Wireless audio technology continues to advance rapidly, driven by new Bluetooth versions, audio codecs, and headphone innovations. The two main developments to watch are Bluetooth LE Audio and LC3 codec.

Bluetooth LE Audio is the new Bluetooth audio standard introduced in Bluetooth 5.2. It brings major improvements in audio quality, latency, and broadcast audio capabilities (Bluetooth.com). LE Audio will enable new immersive listening experiences like Auracast broadcast audio, which allows wireless audio sharing between unlimited devices (Bluetooth.com).

The new LC3 codec included in LE Audio will significantly improve audio quality and efficiency. LC3 provides comparable quality to SBC at half the bit rate, which results in power savings (sRhythm). This extends wireless headphone battery life and range.

Bluetooth headphone companies are also innovating with new driver technologies, noise cancellation algorithms, and form factors. Future models will leverage LE Audio and LC3 to deliver exceptional sound quality without compromises.

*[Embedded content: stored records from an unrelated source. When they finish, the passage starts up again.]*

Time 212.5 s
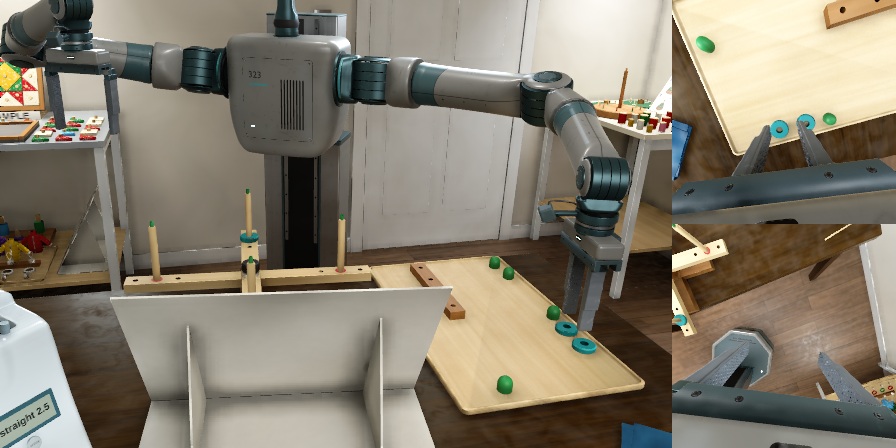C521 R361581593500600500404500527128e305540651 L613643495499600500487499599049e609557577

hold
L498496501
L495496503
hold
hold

In summary, there are a few main reasons why your phone may stop playing music when connected to Bluetooth. The most common causes are phone hardware limitations, headphone compatibility issues, interference from other devices, obstacles blocking the Bluetooth signal, and exceeding the Bluetooth connection’s range. While frustrating, Bluetooth audio cutouts can often be reduced by using high-quality headphones optimized for stability, minimizing interference from other wireless devices, and keeping your phone within 30 feet and line-of-sight of the Bluetooth receiver. If the problem persists, you may need to reset your phone’s network settings, update its operating system, or consider switching to wired headphones or newer Bluetooth versions like Bluetooth 5.0. By understanding the nature of Bluetooth connections, you can troubleshoot and prevent many wireless audio disruptions.

The goal of this article was to provide a comprehensive look at why Bluetooth audio interruptions occur and how to minimize them. With the right headphones and setup, Bluetooth can be a convenient wireless listening option. But occasional audio cutouts may be unavoidable given the limitations of current technology. Paying attention to hardware, positioning, distance and interference can greatly improve the reliability of your wireless listening experience.